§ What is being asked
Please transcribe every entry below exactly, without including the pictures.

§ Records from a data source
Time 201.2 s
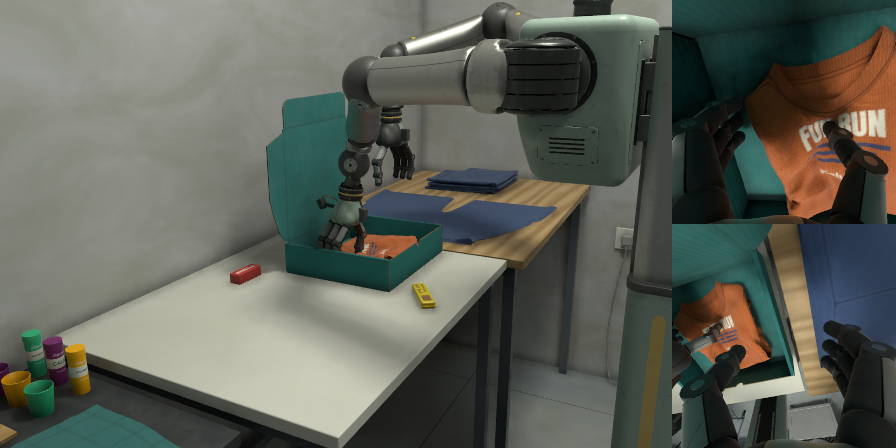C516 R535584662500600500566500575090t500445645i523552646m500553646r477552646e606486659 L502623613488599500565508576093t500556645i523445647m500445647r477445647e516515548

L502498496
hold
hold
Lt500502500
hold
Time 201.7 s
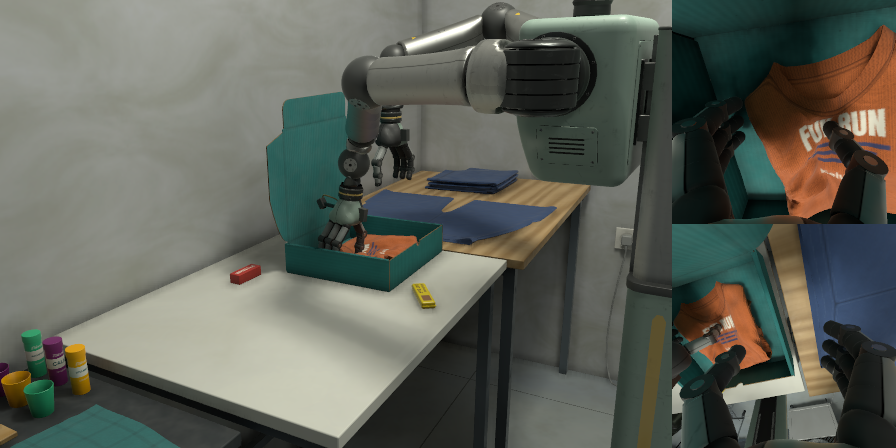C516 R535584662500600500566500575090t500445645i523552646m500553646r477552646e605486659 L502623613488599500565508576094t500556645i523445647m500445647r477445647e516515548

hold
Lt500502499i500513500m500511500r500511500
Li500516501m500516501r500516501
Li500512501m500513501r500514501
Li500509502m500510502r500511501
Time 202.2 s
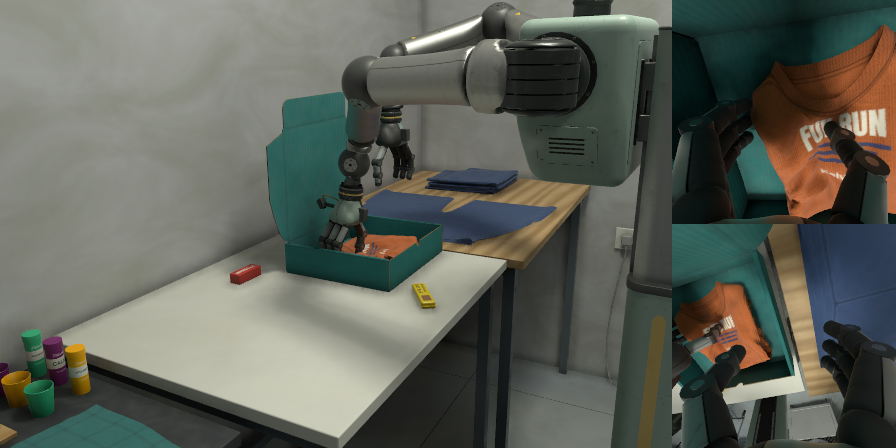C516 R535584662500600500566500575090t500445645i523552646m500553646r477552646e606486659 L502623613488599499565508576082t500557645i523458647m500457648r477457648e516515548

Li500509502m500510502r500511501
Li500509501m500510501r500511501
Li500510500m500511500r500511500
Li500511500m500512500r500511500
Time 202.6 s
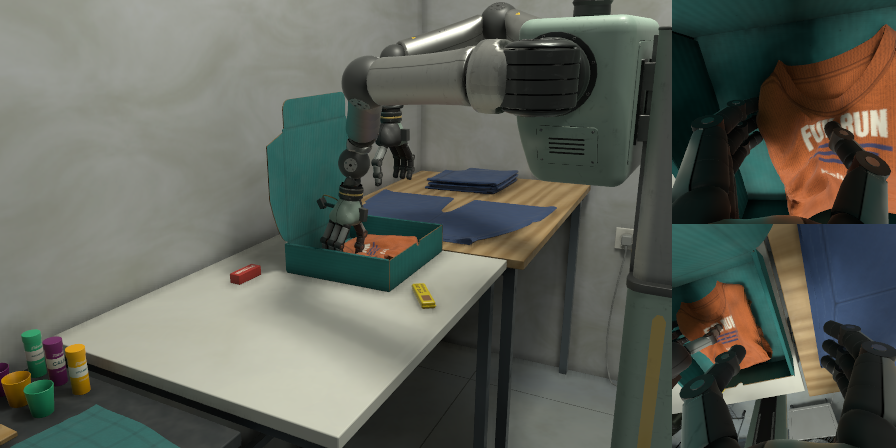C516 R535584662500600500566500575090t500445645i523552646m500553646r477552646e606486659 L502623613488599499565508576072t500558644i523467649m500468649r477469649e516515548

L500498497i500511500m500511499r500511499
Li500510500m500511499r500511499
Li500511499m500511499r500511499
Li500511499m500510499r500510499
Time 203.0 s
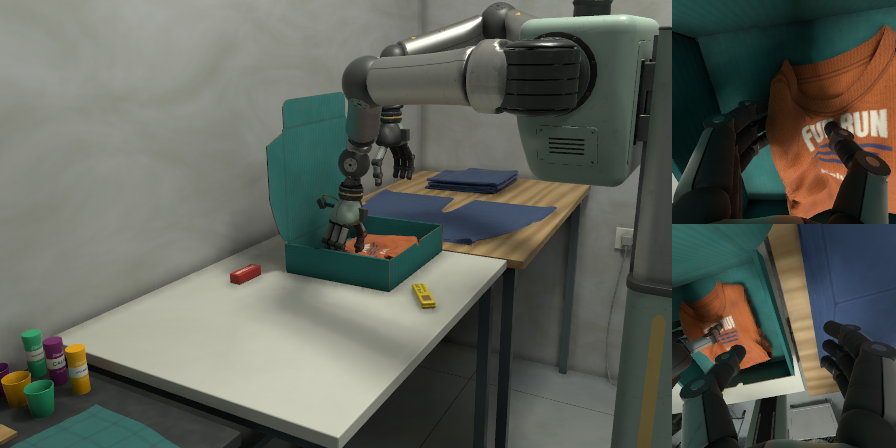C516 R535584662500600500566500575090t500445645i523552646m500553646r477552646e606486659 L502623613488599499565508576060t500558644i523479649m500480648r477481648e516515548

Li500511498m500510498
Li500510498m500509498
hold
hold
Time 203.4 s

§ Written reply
Time 201.2 s
C516 R535584662500600500566500575090t500445645i523552646m500553646r477552646e606486659 L502623613488599500565508576093t500556645i523445647m500445647r477445647e516515548

L502498496
hold
hold
Lt500502500
hold
Time 201.7 s
C516 R535584662500600500566500575090t500445645i523552646m500553646r477552646e605486659 L502623613488599500565508576094t500556645i523445647m500445647r477445647e516515548

hold
Lt500502499i500513500m500511500r500511500
Li500516501m500516501r500516501
Li500512501m500513501r500514501
Li500509502m500510502r500511501
Time 202.2 s
C516 R535584662500600500566500575090t500445645i523552646m500553646r477552646e606486659 L502623613488599499565508576082t500557645i523458647m500457648r477457648e516515548

Li500509502m500510502r500511501
Li500509501m500510501r500511501
Li500510500m500511500r500511500
Li500511500m500512500r500511500
Time 202.6 s
C516 R535584662500600500566500575090t500445645i523552646m500553646r477552646e606486659 L502623613488599499565508576072t500558644i523467649m500468649r477469649e516515548

L500498497i500511500m500511499r500511499
Li500510500m500511499r500511499
Li500511499m500511499r500511499
Li500511499m500510499r500510499
Time 203.0 s
C516 R535584662500600500566500575090t500445645i523552646m500553646r477552646e606486659 L502623613488599499565508576060t500558644i523479649m500480648r477481648e516515548

Li500511498m500510498
Li500510498m500509498
hold
hold
Time 203.4 s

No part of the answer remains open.